Audra McDonald, Best Actress in a Musical for THE GERSHWINS' PORGY AND BESS: “I was a little girl with a potbelly and afro puffs, hyper-active, and overdramatic. And I found the theater. And I found my home. And I found a place to express myself, and I was so grateful, even at the age of 9. And to think that theater would be so good to me is mind-blowing. I’m so grateful to be a part of this company, Porgy and Bess. Diane Paulus, and Jeffrey, and Rebecca and Jerry, for bringing this show to us. To be in love with Norm Lewis every night, to be raped by Philip Boykin every night, to snort drugs with David Alan Grier every night. And the entire company: they are filled with light, and soul and spirit. They move me. I want to thank my family, I want to thank the man I’m going to marry, Will Swenson, for telling me to do this. I’m so glad I listened to you. I want to thank my Wee Posse of Three. And Zoe, my sweet little girl, I want you to know something: this is an amazing night for Mommy, but February 14th, 2001, the day you were born, it was the best night ever. Never forget that. I love you. Thank you so very much, thank you.”

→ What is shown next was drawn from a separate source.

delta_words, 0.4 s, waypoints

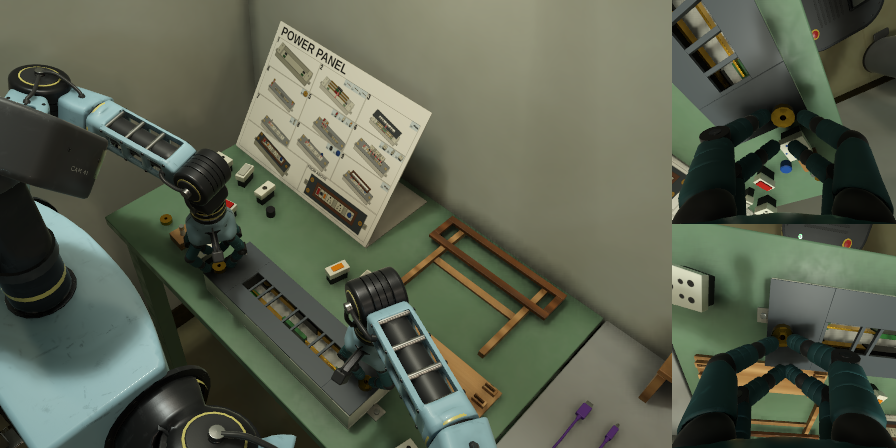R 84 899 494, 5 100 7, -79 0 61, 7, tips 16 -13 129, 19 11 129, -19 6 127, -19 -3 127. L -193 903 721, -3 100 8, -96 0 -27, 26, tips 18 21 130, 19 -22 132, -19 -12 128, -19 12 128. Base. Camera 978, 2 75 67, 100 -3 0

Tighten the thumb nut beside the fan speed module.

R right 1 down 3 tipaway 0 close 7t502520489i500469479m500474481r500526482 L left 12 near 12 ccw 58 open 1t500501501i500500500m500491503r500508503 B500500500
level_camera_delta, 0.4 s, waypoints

Frederick Zollo, Accepting Best Musical for ONCE: "Isn't it great? THE BOOK OF MORMON has won it - oh, I guess not. On behalf of Barbara Broccoli, John Hart, Patrick Milling Smith, Brian Carmody, Michael Wilson, Orin Wolf, the Shuberts, New York Theatre Workshop, A.R.T. and Robert Cole, we thank you for this great honor. WE thank Glen Hansard and Marketa for their great score, we thank John Carney for the film. The creative team you have honored tonight, boy are they good, and how about that company led by Kazee and Milioti and Elizabeth A. Davis. There's a story that Harold Clurman used to tell, and it goes like this: 'Once upon a time in czarist Russia, there was a wealthy family with many children. The mother was very ill and the children were weeping. To comfort them, the nanny gathered them in her arms and told them not to worry. She knew of an elixir, she said, and if you put a drop of the elixir on your tongue you would never be ill and if you drank some you would never die. She said the name of this elixir was the theatre. This story changed the life of one of those children, Constantin Stanislavski. All of us who work in the theatre have drunk from that elixir and our lives have changed.  And we're proud to say that once serves it up every night at the Jacobs Theatre and if you'd like, you can wash it down with a cold beer."